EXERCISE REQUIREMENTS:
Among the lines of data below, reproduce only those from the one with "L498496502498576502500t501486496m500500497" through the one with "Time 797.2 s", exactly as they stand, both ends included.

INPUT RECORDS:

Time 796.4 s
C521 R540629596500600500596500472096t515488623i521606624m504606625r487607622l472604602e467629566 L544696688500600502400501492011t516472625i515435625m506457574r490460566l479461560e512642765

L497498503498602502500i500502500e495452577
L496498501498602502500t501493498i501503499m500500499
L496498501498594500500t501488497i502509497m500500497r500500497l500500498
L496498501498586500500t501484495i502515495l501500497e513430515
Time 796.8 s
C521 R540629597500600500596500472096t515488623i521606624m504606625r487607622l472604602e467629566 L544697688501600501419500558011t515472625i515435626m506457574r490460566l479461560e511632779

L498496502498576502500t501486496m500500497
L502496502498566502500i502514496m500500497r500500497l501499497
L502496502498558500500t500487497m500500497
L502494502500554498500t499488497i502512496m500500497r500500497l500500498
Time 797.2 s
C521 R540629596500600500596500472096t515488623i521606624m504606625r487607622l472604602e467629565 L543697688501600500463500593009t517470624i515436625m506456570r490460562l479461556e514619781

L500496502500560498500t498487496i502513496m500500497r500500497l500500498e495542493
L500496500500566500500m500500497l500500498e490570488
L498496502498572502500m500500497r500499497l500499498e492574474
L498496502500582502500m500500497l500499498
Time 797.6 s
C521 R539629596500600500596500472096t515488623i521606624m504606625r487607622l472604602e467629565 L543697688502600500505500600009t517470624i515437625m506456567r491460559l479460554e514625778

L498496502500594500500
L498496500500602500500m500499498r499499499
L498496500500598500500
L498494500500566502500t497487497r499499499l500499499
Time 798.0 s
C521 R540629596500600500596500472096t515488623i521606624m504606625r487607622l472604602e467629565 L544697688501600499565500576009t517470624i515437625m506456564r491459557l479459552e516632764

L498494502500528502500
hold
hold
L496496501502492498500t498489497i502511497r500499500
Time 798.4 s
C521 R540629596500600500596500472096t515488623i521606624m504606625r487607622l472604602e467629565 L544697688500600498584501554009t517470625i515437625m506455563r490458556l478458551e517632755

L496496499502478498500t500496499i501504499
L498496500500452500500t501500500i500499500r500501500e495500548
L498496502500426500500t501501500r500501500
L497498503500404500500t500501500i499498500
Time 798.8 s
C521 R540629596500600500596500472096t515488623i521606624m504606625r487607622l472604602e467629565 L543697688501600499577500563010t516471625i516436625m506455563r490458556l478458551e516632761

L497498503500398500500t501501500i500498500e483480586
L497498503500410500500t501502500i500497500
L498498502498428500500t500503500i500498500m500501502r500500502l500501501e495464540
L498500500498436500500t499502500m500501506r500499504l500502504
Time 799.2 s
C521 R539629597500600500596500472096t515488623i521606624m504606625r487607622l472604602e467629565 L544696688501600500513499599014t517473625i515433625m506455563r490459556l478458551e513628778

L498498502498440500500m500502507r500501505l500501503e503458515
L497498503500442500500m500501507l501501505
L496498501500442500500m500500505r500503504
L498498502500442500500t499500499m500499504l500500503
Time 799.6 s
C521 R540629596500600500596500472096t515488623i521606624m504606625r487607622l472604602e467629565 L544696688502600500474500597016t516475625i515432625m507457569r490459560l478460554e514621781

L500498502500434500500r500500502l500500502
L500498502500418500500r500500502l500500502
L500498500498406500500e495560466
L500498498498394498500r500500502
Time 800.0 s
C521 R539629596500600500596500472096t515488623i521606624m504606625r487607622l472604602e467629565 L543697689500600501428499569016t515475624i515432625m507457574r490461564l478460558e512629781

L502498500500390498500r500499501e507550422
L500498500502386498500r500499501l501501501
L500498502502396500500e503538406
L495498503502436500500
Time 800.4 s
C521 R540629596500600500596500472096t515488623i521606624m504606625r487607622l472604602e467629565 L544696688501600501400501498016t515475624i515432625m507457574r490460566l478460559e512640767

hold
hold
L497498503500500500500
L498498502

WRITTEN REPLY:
L498496502498576502500t501486496m500500497
L502496502498566502500i502514496m500500497r500500497l501499497
L502496502498558500500t500487497m500500497
L502494502500554498500t499488497i502512496m500500497r500500497l500500498
Time 797.2 s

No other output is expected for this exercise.